Nuevas reglas de Basilea distinguen entre blockchains con y sin permisos para activos tokenizados
El Comité de Basilea sobre Supervisión Bancaria ha establecido un marco regulatorio diferenciado para los activos tokenizados, dependiendo del tipo de tecnología de registro distribuido (DLT) en la que se emitan. Según las normas publicadas, los activos tokenizados que operan en ledgers distribuidos con permisos (permissioned distributed ledgers) recibirán un tratamiento regulatorio más flexible en términos de capital bancario.

Sin embargo, esta flexibilidad no se extiende a los activos que funcionan en blockchains sin permisos (permissionless blockchains). Estas plataformas, caracterizadas por su naturaleza descentralizada y abierta, seguirán sujetas a requisitos más estrictos, lo que refleja la percepción de un mayor riesgo asociado a su estructura operativa.

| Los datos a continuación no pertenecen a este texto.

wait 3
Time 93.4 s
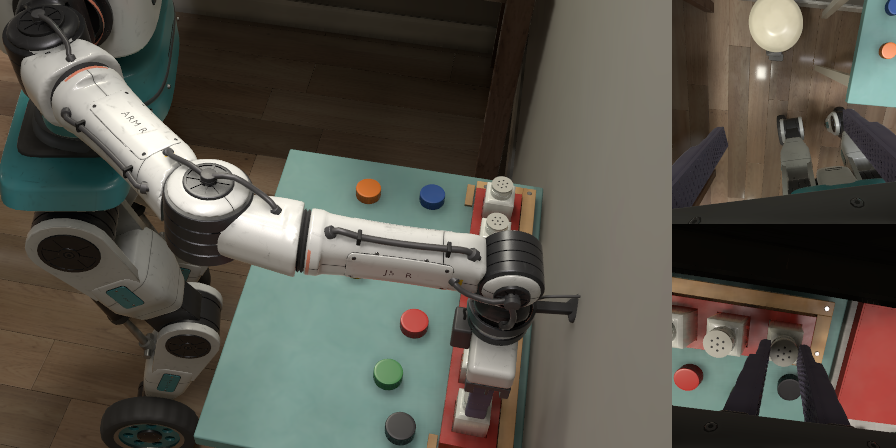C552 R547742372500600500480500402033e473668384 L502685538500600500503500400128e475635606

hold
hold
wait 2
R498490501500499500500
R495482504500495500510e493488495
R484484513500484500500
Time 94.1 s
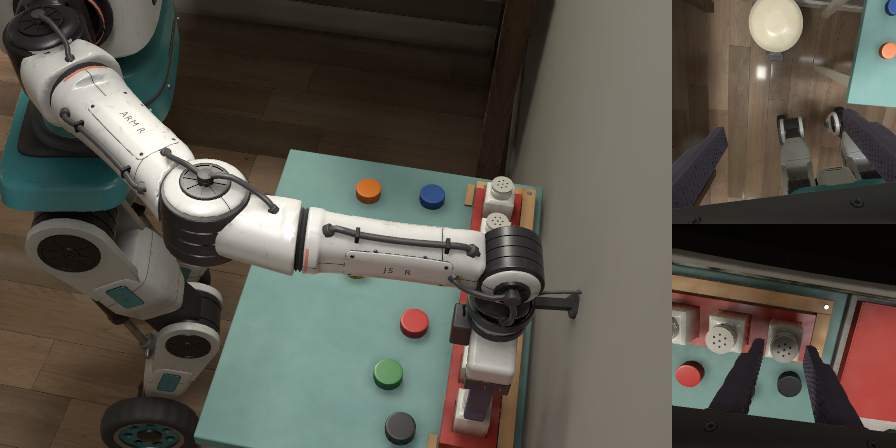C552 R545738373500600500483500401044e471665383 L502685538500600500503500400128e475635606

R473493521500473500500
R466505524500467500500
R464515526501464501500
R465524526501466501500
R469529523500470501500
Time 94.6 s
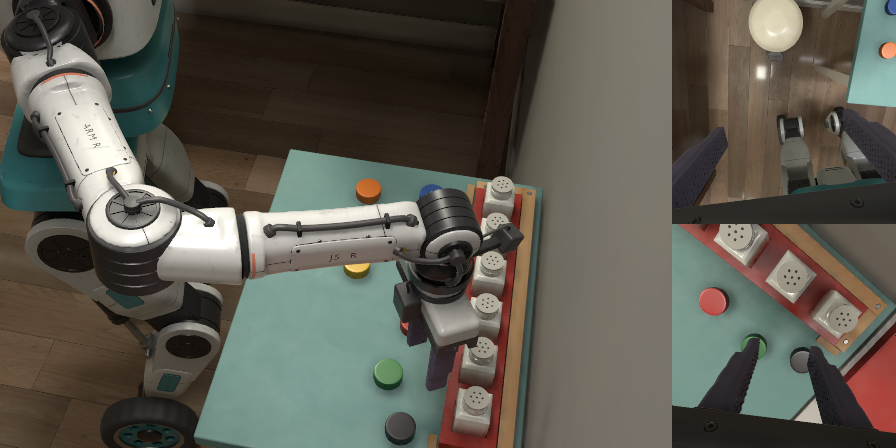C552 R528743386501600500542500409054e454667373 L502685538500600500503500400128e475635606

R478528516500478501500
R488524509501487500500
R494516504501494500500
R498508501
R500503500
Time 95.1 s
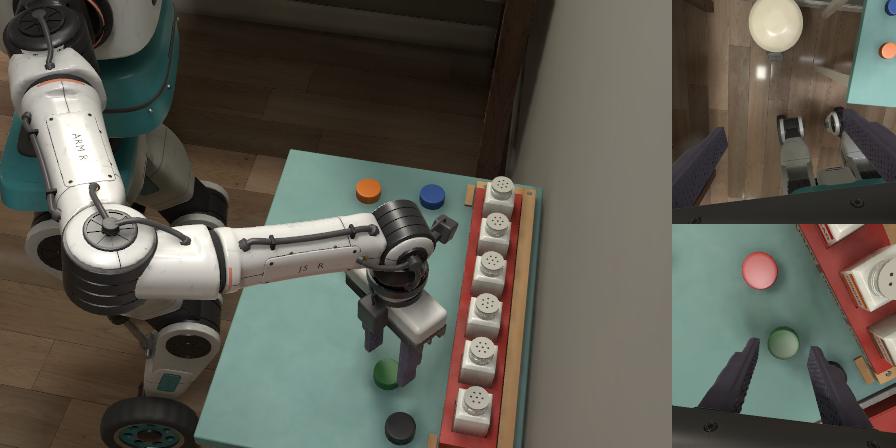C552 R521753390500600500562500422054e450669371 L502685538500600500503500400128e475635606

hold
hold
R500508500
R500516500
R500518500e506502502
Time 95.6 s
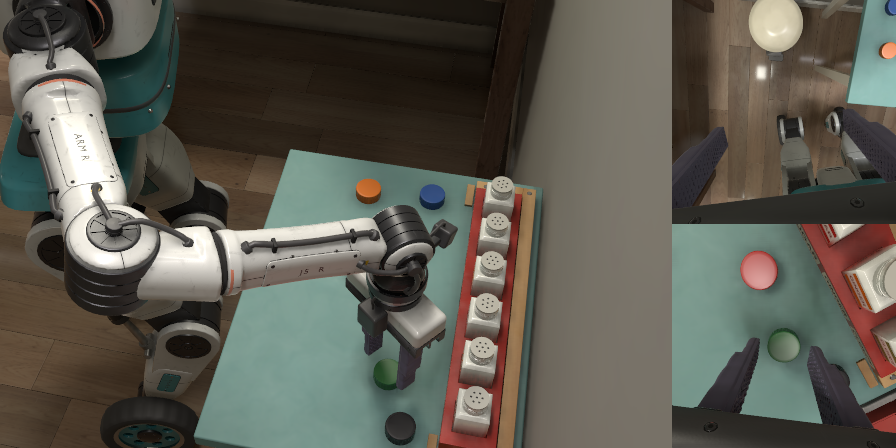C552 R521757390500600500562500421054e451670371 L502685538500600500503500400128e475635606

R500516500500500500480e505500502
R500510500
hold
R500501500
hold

La distinción se basa en la capacidad de los reguladores para evaluar y mitigar los riesgos en entornos controlados. Los ledgers con permisos, al ser gestionados por un grupo definido de participantes, permiten una mayor supervisión y cumplimiento de las normas financieras tradicionales. En cambio, las blockchains sin permisos, como Bitcoin o Ethereum, plantean desafíos adicionales debido a su naturaleza pública y descentralizada, lo que dificulta la aplicación de controles regulatorios convencionales.
Este enfoque busca equilibrar la innovación financiera con la estabilidad del sistema bancario, reconociendo el potencial de la tokenización para mejorar la eficiencia en los mercados de capitales, pero sin comprometer la seguridad y la transparencia.

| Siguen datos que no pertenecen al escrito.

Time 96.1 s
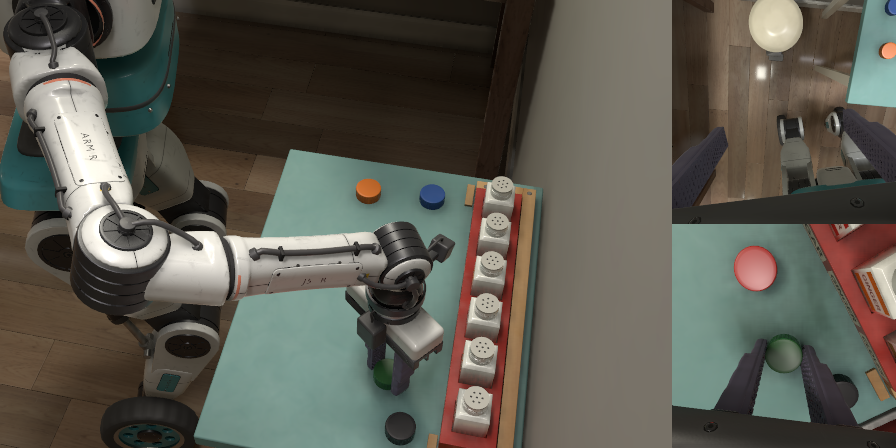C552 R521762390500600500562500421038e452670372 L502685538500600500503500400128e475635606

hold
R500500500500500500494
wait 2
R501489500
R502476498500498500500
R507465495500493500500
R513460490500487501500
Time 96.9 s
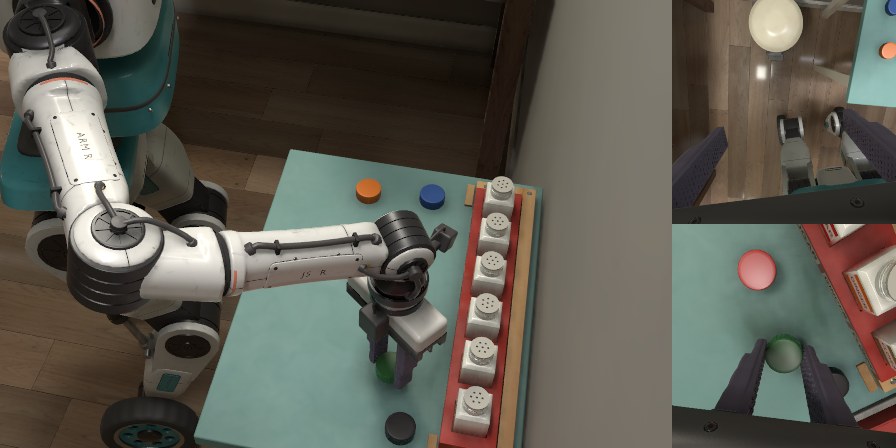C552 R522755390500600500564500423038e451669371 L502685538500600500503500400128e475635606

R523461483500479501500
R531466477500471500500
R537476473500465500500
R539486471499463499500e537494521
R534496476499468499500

Aunque las normas no detallan explícitamente los criterios técnicos que diferencian ambos tipos de redes, el mensaje es claro: la tecnología subyacente determinará el nivel de escrutinio al que estarán sujetos los activos digitales en el sistema financiero tradicional.
La decisión del Comité de Basilea marca un hito en la regulación de los activos digitales, ya que es una de las primeras veces que un organismo internacional de supervisión bancaria aborda de manera explícita las diferencias entre estos dos modelos de tecnología blockchain. Expertos en el sector financiero anticipan que esta distinción podría influir en cómo los bancos y otras instituciones adoptan la tokenización en el futuro.
Mientras tanto, el debate sobre la idoneidad de las blockchains sin permisos para aplicaciones financieras reguladas continúa. Algunos defensores argumentan que su transparencia y resistencia a la censura las hacen ideales para ciertos casos de uso, mientras que los reguladores insisten en la necesidad de controles más estrictos para proteger a los inversores y mantener la estabilidad del sistema.